TRANSAMERIQUES 2016 : DANA MICHEL, Mercurial George – 2, 3, 4, 5 juin – Théâtre La Chapelle.

La poupée qui « non, non, non ».

La performeuse Dana Michel, ancienne sportive de haut niveau, présentait ce 2 juin à La Chapelle de Montréal Mercurial George, son deuxième opus au FTA après Yellow Towel qui a lancé sa carrière devenue fulgurante puisqu’après ce spectacle elle ait figuré dans le top dix du magazine new-yorkais Time Out, reçu un prix spécial au festival ImPulsTanz de Vienne. Dana Michel a été nommée dans le palmarès des meilleures performeuses en 2014 par le New York Times… c’est dire qu’on y allait avec une certaine attente.

La scène est composé de plusieurs micro-espaces qui serviront tout au long du spectacle, mais c’est en rampant torse nu, collant opaque blanc et tennis de la même couleur que Dana Michel rejoint une sorte de longue planche noire recouverte d’un plastique derrière lequel se cache une bouilloire bleue dont l’artiste fera une sorte de tabouret tout à fait improbable.

Devant elle, des sacs noirs dans lesquels s’accumulent quelques objets comme du riz, une racine de gingembre, des bidons en plastiques, des petits objets insolites mais surtout un micro et un projecteur.

Dès qu’elle entre, on ressent une étrangeté… Un instant, on pense même à une aveugle tant les gestes sont sans direction. Très vite, on reconnaît les attitudes et les mouvements des SDF, marginaux sous l’emprise de la drogue ou tout simplement faibles d’esprits qui n’ont d’autre destin que d’être dehors, sans aucun abri ni aucune aide…

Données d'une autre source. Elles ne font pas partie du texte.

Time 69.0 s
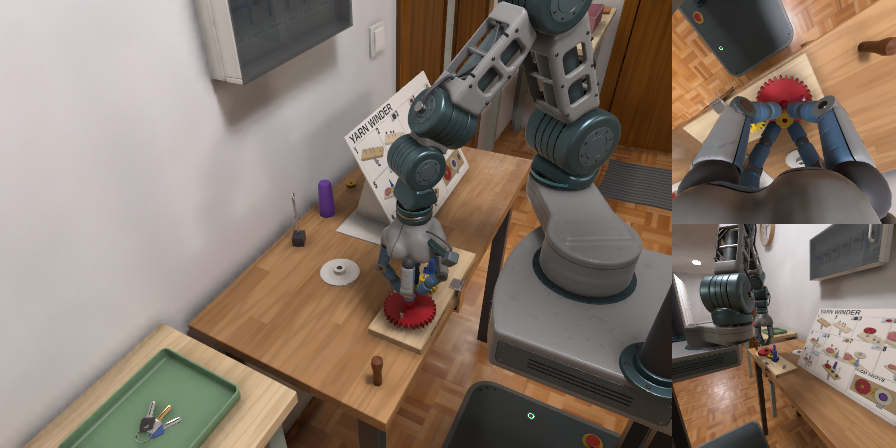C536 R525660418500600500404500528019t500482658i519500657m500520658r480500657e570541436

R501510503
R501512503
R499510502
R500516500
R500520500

Gestes brusques comme si la fonctionnalité moteur était altérée, le tout accentué par le micro qui amplifie et déforme tout. On est devant une scène qui pourrait être gênante si une dimension drolatique ne surgissait parfois de cet imbroglio de bras et des jambes qui cherchent à se mouvoir dans une surface si réduite qu’aucune ampleur d’aucune nature n’est à attendre. Au bout d’un – long ! – moment, Dana Michel passera d’un spot à l’autre ne laissant rien sans utilité dans sa scénographie pré-installée.

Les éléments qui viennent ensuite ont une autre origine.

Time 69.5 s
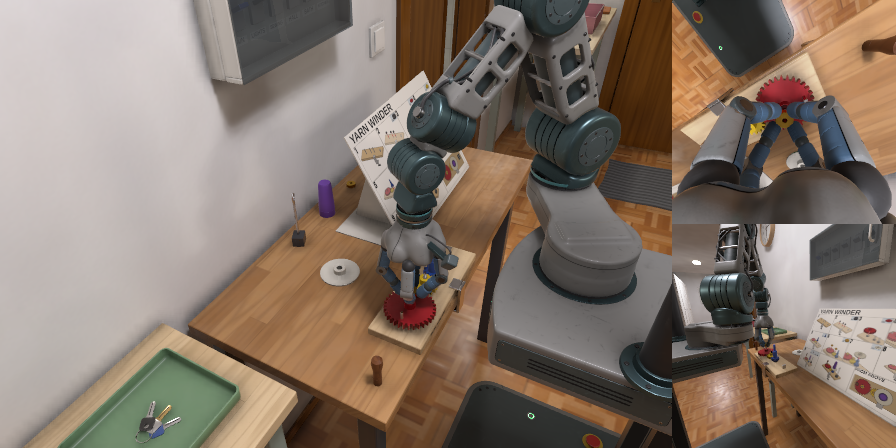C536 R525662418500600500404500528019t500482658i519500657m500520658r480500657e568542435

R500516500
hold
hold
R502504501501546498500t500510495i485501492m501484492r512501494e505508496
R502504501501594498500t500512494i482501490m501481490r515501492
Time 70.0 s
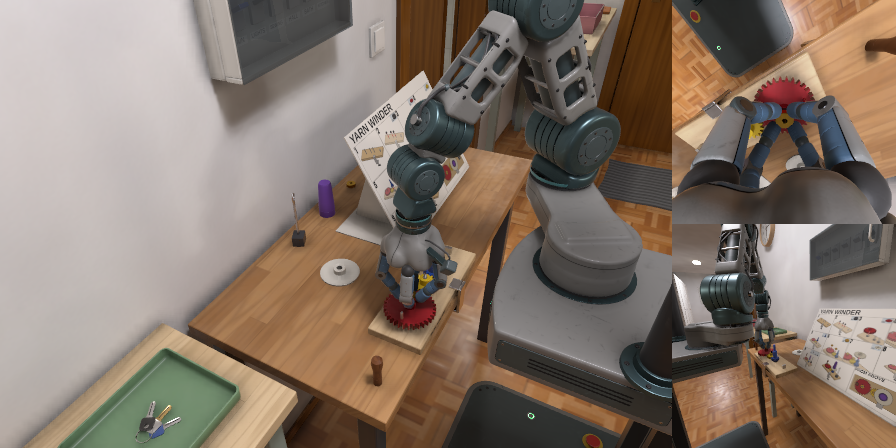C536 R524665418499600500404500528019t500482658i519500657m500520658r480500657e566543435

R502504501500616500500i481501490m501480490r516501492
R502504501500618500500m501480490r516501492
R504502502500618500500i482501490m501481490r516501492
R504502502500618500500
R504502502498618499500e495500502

Dans cette performance, on retrouve des attitudes qu’on nous a montrées à la télévision et qu’on peut côtoyer nous-mêmes au hasard d’une rue. On voit dans ce personnage titubant en manteau de fourrure court des individus excentriques, qui avancent avec un accessoire qui montre leur décalage dans la société, ici ce sera un chapeau en forme d’escargot…

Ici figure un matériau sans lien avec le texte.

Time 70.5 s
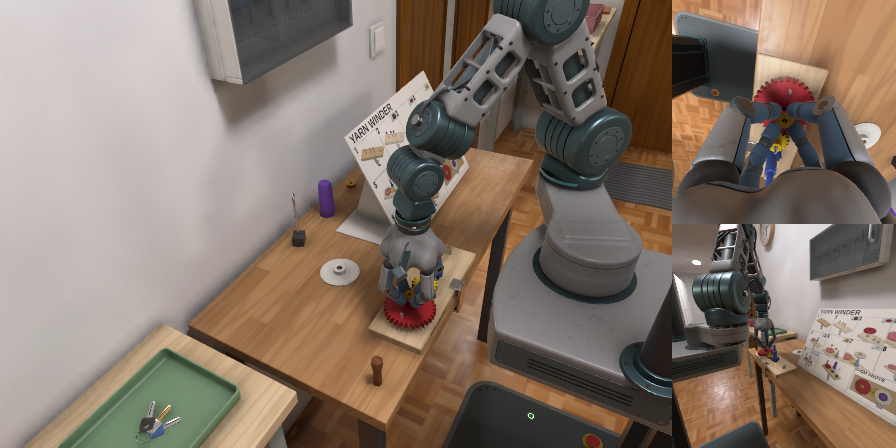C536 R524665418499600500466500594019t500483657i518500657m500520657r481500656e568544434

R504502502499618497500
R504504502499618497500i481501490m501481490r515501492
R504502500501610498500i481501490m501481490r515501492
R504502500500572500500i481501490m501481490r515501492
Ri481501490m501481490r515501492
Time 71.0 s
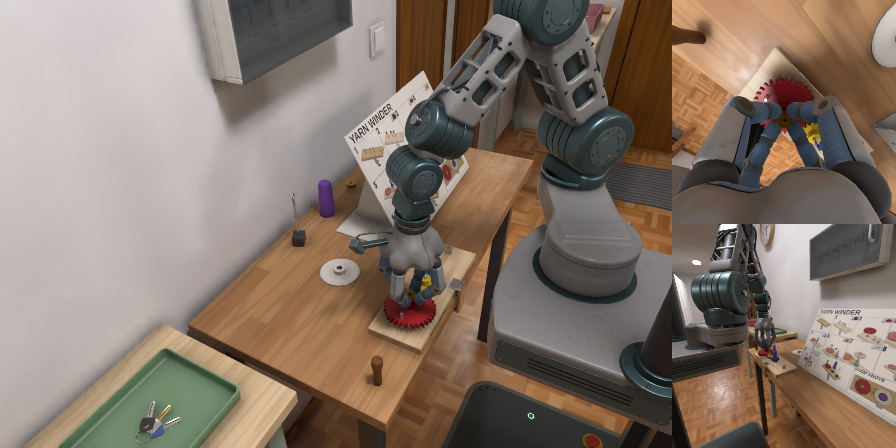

Tout est contraintes et complications dans ce travail. Aucun trajet, aucune direction prise par la danseuse ne va droit au but. La performance devient laborieuse et fatigue vite l’attention. Tout est du coup un peu attendu puisque tout est à vue et on comprend assez vite que tout ce qui est sur scène va y passer… Pas de hasard.

Même si la performance est intéressante, on n’est pas touché comme on devrait l’être et cela vient sans doute d’une interprétation très extérieure, assez caricaturale, redondante… Les états d’interprétation sont stationnaires… il n’y a pas de variation et pendant une heure tout finit par avoir le même goût…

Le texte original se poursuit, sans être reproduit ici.